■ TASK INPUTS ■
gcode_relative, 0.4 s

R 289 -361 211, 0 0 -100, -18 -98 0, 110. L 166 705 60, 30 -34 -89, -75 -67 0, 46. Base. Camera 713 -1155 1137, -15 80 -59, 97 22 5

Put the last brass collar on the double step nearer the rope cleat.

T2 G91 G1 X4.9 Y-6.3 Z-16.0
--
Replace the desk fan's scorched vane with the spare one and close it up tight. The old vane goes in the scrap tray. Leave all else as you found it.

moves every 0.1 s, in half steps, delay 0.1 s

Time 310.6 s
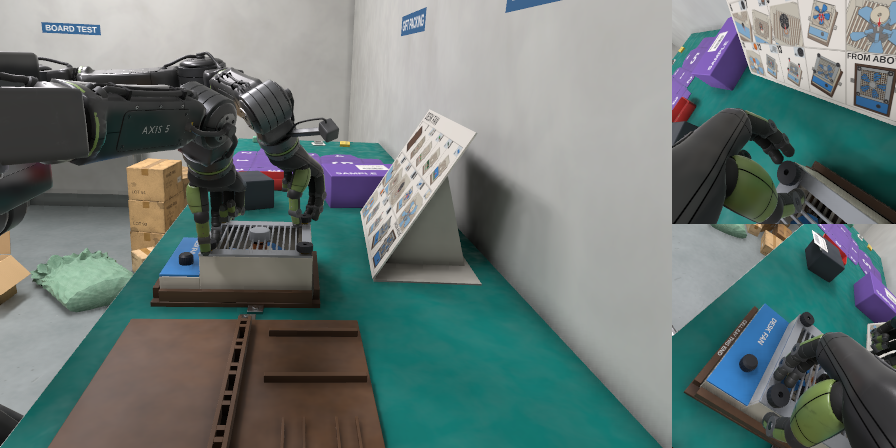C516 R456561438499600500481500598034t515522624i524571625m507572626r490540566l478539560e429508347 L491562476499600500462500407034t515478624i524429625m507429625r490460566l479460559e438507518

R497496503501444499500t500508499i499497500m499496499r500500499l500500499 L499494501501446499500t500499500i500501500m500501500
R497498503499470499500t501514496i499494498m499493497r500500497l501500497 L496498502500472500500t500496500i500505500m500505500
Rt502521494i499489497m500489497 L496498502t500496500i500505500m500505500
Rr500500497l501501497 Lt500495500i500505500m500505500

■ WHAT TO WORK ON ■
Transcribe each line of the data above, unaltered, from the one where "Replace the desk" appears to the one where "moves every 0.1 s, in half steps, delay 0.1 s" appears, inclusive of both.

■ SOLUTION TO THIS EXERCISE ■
Replace the desk fan's scorched vane with the spare one and close it up tight. The old vane goes in the scrap tray. Leave all else as you found it.

moves every 0.1 s, in half steps, delay 0.1 s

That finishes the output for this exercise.